The findings described in this thesis have often encountered scepticism from other HCI researchers. Metaphor is so widely recognised as forming the basis for graphical user interfaces that it might seem unreasonable to question this assumption. Metaphor is almost always recommended as a basis for design in user interface textbooks, and publications describing the benefits of metaphor have appeared in the research literature for many years. Substantial commercial empires are attributed to the success of the "desktop metaphor", and millions of personal computer users have experienced dramatic improvements in usability when moving to this interface from previous generations of command-line system.

My contention is that the benefits of the "desktop metaphor" are misattributed. These systems were the first commercial products to allow direct manipulation of elements on the display, and I believe that their benefits derive almost completely from direct manipulation rather than from metaphor. Indeed, I have encountered anecdotal evidence that personal computer users outside the computer industry are often completely unaware of the intended metaphor in the systems they use. They understand "Windows" to be an arbitrary trade name rather than a metaphorical description of some aspect of the user interface (perhaps someone might compare the usability advantages of the "Apple" metaphor for fruitier user interfaces).

To those who have experienced the benefits of direct manipulation, and are aware of the supposed benefits of user interface metaphor, it is still difficult to explain those benefits in terms of cognitive theories. There are several competing theories of metaphor, with differences that may appear overly subtle by comparison to the obvious benefits of direct manipulation. Some respected cognitive scientists explicitly discount the application of their theories to computer interfaces (e.g. Gentner, Falkenhainer & Skorstad 1988), but this leaves the HCI researcher with numerous other theories to choose from, some of which claim a very strong link to diagram interpretation (e.g. Lakoff 1993).

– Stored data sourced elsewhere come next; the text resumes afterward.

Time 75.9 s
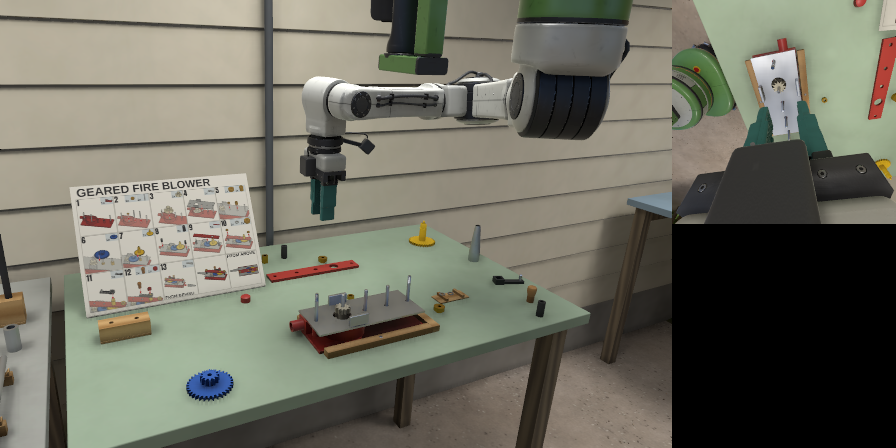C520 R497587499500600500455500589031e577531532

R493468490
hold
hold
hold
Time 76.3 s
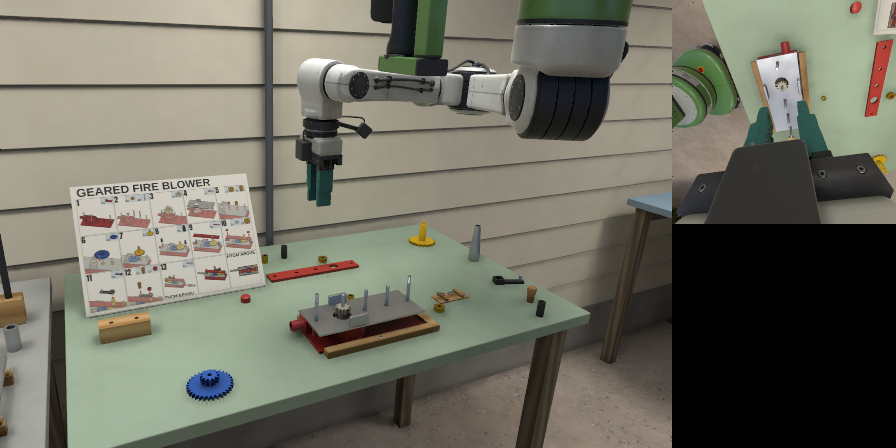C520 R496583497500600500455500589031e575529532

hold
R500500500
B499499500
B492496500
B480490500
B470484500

The most important factor in the general acceptance of diagrammatic metaphor as a design principle in HCI, however, is the fact that it has not been empirically tested. The current project appears to have been the first attempt to isolate diagrammatic metaphor (rather than more general instructional metaphor) as a factor in controlled experiments. Previous experiments have compared metaphorical graphical interfaces to non-metaphorical interfaces, with disappointing results (Potosnak 1988). It has always been possible, however, to attribute those negative results to other aspects of the systems that were being compared (e.g. Simpson & Pellegrino 1993), or to confounding individual differences in the experimental sample (e.g. Rohr 1987).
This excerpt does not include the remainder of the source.